Review: The Dreamlife of Angels (dir. Erick Zonca, 1998)

Review: The Dreamlife of Angels (dir. Erick Zonca, 1998) May 11, 1999

dreamlifeofangelsIn the past few years, I have grown increasingly fond of European films. While most major American films seem intent on telling their audiences how to feel and how to think, the better foreign films take an artistic step back, eschewing music and other manipulative tricks and allowing their audiences to relate more directly to the characters.

The Dreamlife of Angels is such a film. It begins with Isa (Elodie Bouchez), a 20-year-old who owns nothing but the contents of her rucksack, arriving in the French city of Lille and looking for a place to stay. She sells cards with religious images on them; one potential customer offers her a job at his clothing factory. It turns out she’s not very good with the sewing machine, but before she is fired, she finds a roommate in her co-worker Marie (Natacha Regnier).

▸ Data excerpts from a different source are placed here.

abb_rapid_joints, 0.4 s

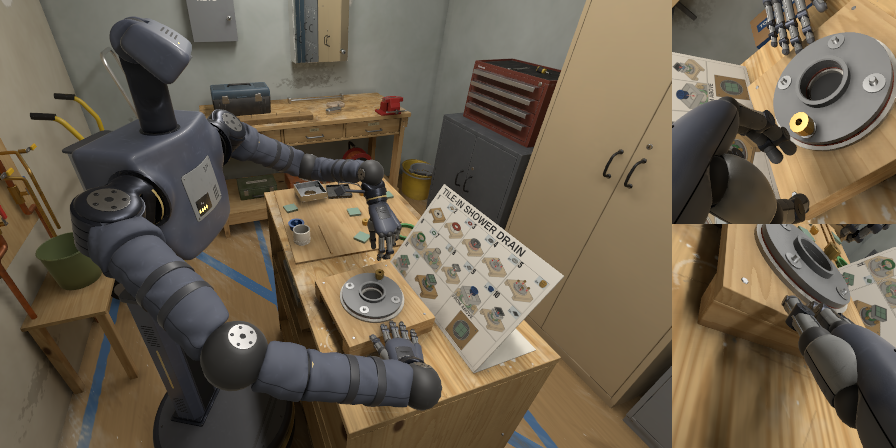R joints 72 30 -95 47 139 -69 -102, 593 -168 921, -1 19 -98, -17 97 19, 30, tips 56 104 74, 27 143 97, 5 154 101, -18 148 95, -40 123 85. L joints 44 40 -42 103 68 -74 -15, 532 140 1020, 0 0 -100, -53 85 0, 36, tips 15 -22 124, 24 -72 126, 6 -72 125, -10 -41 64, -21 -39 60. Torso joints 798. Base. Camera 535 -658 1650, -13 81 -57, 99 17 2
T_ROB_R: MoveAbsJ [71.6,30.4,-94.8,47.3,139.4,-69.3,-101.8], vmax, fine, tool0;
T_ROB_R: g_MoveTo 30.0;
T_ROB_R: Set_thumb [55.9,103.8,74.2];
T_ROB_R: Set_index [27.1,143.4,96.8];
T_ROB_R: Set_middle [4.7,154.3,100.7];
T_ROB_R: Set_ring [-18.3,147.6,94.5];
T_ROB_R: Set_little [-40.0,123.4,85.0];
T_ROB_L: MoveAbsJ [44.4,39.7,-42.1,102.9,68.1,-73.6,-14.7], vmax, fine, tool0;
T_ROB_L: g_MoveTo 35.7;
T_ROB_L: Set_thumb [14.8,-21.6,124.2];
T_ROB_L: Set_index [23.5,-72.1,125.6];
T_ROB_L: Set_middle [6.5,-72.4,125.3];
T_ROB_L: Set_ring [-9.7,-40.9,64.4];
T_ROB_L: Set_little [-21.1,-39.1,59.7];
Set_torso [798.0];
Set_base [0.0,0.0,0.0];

Marie, we discover, is house-sitting; the true residents of her apartment, a mother and daughter who have been hospitalized by a car accident, are friends of her aunt’s. But Marie herself has never met them, nor does she express any interest in them. Instead, she spends her nights club-hopping and her days working low-paying jobs while wishing she were not a working-class girl obliged to lend money to her impoverished father.

If it seems, at first, that Marie does Isa a favor by letting her have a place to stay, Isa more than repays the debt, bringing Marie breakfast in bed, joining her in her flirtatious social escapades, and providing her with a general sense of companionship.

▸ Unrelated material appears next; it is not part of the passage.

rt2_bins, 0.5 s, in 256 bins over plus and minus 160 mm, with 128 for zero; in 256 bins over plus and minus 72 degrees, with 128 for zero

But Isa does more than that. She visits the hospital where her hosts have stayed and discovers that the mother who owns the apartment has already died, while her daughter, Sandrine, is in a coma. Isa has discovered Sandrine’s diary back in the apartment, and so she begins to read portions of it to her. She even begins to add to it, as if to tell Sandrine, should she ever recover, about the life she lived while she was unconscious.

Generosity of spirit

In these scenes and others, we find that Isa’s generous spirit transcends her hardscrabble environment. She is not some sort of naive do-gooder; the scar that cuts across her eyebrow suggests that she has experienced the harsher side of life. But despite that, she maintains a positive, optimistic outlook, always seeking to bring out the best in the people whose lives she touches.

Marie, on the other hand, sees the world in basically selfish terms. She’s interested in what she can get, not what she can give. Even though her first boyfriend, a local bouncer named Charly (Patrick Mercado), seems to be offering her his unconditional love, she defines their relationship in essentially possessive terms: he “had” her, she “had” him.

When she catches the eye of Charly’s boss, a 20-something club owner named Chris (Gregoire Colin), Marie tries to exploit him, sleeping with him in order to boost her own social status. Unfortunately, she blinds herself to the fact that he is exploiting her, too. (The sex scene between them, thick with jump cuts, exposes the loveless, desperate quality of their affair. In its original version, it was also intense enough to garner the film an NC-17 rating in the United States.)

Gradually, the differences between Isa and Marie begin to pull their friendship apart, and it is to the credit of both actresses, who shared the Best Actress prize at the Cannes film festival last year, that their characters feel as authentic as they do (though Regnier has a bit of an uphill struggle with her ultimately unsympathetic character).

First-time feature director Erick Zonca gives the ending a bit too much closure for my tastes, but he ably articulates the differences between the other-centred life and the self-centred life, between compassion and pride. This is a film that will linger in my mind for quite some time.